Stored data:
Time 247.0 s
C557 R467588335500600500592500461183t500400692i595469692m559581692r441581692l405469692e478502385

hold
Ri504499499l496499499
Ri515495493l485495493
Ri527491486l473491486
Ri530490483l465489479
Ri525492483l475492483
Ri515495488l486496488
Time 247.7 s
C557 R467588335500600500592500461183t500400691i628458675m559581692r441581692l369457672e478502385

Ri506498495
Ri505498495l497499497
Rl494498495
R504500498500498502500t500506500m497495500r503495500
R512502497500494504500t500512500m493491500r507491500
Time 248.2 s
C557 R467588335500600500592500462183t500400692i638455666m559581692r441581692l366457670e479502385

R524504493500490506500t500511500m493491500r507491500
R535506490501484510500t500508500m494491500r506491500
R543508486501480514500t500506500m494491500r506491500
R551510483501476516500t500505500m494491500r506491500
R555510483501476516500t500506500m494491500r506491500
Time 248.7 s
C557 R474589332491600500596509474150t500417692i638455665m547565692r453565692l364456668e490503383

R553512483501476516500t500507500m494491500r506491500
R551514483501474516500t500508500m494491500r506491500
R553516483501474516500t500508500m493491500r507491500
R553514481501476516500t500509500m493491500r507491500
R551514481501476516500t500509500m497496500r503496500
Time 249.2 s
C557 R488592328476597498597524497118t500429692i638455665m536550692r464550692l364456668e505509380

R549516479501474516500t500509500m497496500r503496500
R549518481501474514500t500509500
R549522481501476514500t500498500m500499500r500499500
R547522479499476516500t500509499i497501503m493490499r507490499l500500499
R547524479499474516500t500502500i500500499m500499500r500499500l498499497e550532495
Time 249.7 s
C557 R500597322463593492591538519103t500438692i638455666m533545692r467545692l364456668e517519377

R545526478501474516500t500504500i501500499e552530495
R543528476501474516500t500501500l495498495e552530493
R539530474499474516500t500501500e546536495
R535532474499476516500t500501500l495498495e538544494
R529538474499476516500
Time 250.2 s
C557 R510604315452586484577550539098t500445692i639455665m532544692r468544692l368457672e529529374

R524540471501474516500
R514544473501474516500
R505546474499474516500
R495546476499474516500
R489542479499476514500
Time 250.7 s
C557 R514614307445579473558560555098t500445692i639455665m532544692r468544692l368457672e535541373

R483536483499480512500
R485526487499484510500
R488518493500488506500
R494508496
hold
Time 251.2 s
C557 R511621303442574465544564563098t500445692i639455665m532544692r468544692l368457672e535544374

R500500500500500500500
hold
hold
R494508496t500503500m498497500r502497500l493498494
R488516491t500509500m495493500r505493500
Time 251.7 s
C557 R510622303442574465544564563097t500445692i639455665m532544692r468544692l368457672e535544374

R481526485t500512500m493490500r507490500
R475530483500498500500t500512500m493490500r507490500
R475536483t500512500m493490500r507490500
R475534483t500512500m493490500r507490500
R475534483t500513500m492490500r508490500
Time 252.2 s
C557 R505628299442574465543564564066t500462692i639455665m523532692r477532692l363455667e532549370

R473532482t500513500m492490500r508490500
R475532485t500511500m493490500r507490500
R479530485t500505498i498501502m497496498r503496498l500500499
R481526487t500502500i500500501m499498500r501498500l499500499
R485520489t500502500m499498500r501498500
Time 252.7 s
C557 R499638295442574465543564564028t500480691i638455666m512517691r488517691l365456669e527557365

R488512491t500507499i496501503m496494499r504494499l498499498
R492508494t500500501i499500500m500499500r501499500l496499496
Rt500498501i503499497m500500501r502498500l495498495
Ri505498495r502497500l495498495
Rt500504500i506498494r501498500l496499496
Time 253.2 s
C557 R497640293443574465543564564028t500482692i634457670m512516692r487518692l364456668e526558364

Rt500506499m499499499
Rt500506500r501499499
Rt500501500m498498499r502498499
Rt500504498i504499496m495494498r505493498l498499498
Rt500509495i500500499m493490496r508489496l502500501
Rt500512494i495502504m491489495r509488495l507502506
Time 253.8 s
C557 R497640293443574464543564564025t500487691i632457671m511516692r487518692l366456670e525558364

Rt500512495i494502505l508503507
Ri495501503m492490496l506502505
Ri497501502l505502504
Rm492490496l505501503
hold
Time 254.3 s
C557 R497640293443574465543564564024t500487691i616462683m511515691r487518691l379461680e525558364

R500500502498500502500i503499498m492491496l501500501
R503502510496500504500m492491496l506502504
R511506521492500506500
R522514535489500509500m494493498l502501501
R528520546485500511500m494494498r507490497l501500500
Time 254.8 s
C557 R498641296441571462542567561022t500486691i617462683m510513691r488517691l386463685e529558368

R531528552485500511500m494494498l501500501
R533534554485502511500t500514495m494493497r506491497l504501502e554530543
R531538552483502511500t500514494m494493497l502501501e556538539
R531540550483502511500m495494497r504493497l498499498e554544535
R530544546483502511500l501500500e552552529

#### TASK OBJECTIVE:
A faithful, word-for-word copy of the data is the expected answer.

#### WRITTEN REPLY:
Time 247.0 s
C557 R467588335500600500592500461183t500400692i595469692m559581692r441581692l405469692e478502385

hold
Ri504499499l496499499
Ri515495493l485495493
Ri527491486l473491486
Ri530490483l465489479
Ri525492483l475492483
Ri515495488l486496488
Time 247.7 s
C557 R467588335500600500592500461183t500400691i628458675m559581692r441581692l369457672e478502385

Ri506498495
Ri505498495l497499497
Rl494498495
R504500498500498502500t500506500m497495500r503495500
R512502497500494504500t500512500m493491500r507491500
Time 248.2 s
C557 R467588335500600500592500462183t500400692i638455666m559581692r441581692l366457670e479502385

R524504493500490506500t500511500m493491500r507491500
R535506490501484510500t500508500m494491500r506491500
R543508486501480514500t500506500m494491500r506491500
R551510483501476516500t500505500m494491500r506491500
R555510483501476516500t500506500m494491500r506491500
Time 248.7 s
C557 R474589332491600500596509474150t500417692i638455665m547565692r453565692l364456668e490503383

R553512483501476516500t500507500m494491500r506491500
R551514483501474516500t500508500m494491500r506491500
R553516483501474516500t500508500m493491500r507491500
R553514481501476516500t500509500m493491500r507491500
R551514481501476516500t500509500m497496500r503496500
Time 249.2 s
C557 R488592328476597498597524497118t500429692i638455665m536550692r464550692l364456668e505509380

R549516479501474516500t500509500m497496500r503496500
R549518481501474514500t500509500
R549522481501476514500t500498500m500499500r500499500
R547522479499476516500t500509499i497501503m493490499r507490499l500500499
R547524479499474516500t500502500i500500499m500499500r500499500l498499497e550532495
Time 249.7 s
C557 R500597322463593492591538519103t500438692i638455666m533545692r467545692l364456668e517519377

R545526478501474516500t500504500i501500499e552530495
R543528476501474516500t500501500l495498495e552530493
R539530474499474516500t500501500e546536495
R535532474499476516500t500501500l495498495e538544494
R529538474499476516500
Time 250.2 s
C557 R510604315452586484577550539098t500445692i639455665m532544692r468544692l368457672e529529374

R524540471501474516500
R514544473501474516500
R505546474499474516500
R495546476499474516500
R489542479499476514500
Time 250.7 s
C557 R514614307445579473558560555098t500445692i639455665m532544692r468544692l368457672e535541373

R483536483499480512500
R485526487499484510500
R488518493500488506500
R494508496
hold
Time 251.2 s
C557 R511621303442574465544564563098t500445692i639455665m532544692r468544692l368457672e535544374

R500500500500500500500
hold
hold
R494508496t500503500m498497500r502497500l493498494
R488516491t500509500m495493500r505493500
Time 251.7 s
C557 R510622303442574465544564563097t500445692i639455665m532544692r468544692l368457672e535544374

R481526485t500512500m493490500r507490500
R475530483500498500500t500512500m493490500r507490500
R475536483t500512500m493490500r507490500
R475534483t500512500m493490500r507490500
R475534483t500513500m492490500r508490500
Time 252.2 s
C557 R505628299442574465543564564066t500462692i639455665m523532692r477532692l363455667e532549370

R473532482t500513500m492490500r508490500
R475532485t500511500m493490500r507490500
R479530485t500505498i498501502m497496498r503496498l500500499
R481526487t500502500i500500501m499498500r501498500l499500499
R485520489t500502500m499498500r501498500
Time 252.7 s
C557 R499638295442574465543564564028t500480691i638455666m512517691r488517691l365456669e527557365

R488512491t500507499i496501503m496494499r504494499l498499498
R492508494t500500501i499500500m500499500r501499500l496499496
Rt500498501i503499497m500500501r502498500l495498495
Ri505498495r502497500l495498495
Rt500504500i506498494r501498500l496499496
Time 253.2 s
C557 R497640293443574465543564564028t500482692i634457670m512516692r487518692l364456668e526558364

Rt500506499m499499499
Rt500506500r501499499
Rt500501500m498498499r502498499
Rt500504498i504499496m495494498r505493498l498499498
Rt500509495i500500499m493490496r508489496l502500501
Rt500512494i495502504m491489495r509488495l507502506
Time 253.8 s
C557 R497640293443574464543564564025t500487691i632457671m511516692r487518692l366456670e525558364

Rt500512495i494502505l508503507
Ri495501503m492490496l506502505
Ri497501502l505502504
Rm492490496l505501503
hold
Time 254.3 s
C557 R497640293443574465543564564024t500487691i616462683m511515691r487518691l379461680e525558364

R500500502498500502500i503499498m492491496l501500501
R503502510496500504500m492491496l506502504
R511506521492500506500
R522514535489500509500m494493498l502501501
R528520546485500511500m494494498r507490497l501500500
Time 254.8 s
C557 R498641296441571462542567561022t500486691i617462683m510513691r488517691l386463685e529558368

R531528552485500511500m494494498l501500501
R533534554485502511500t500514495m494493497r506491497l504501502e554530543
R531538552483502511500t500514494m494493497l502501501e556538539
R531540550483502511500m495494497r504493497l498499498e554544535
R530544546483502511500l501500500e552552529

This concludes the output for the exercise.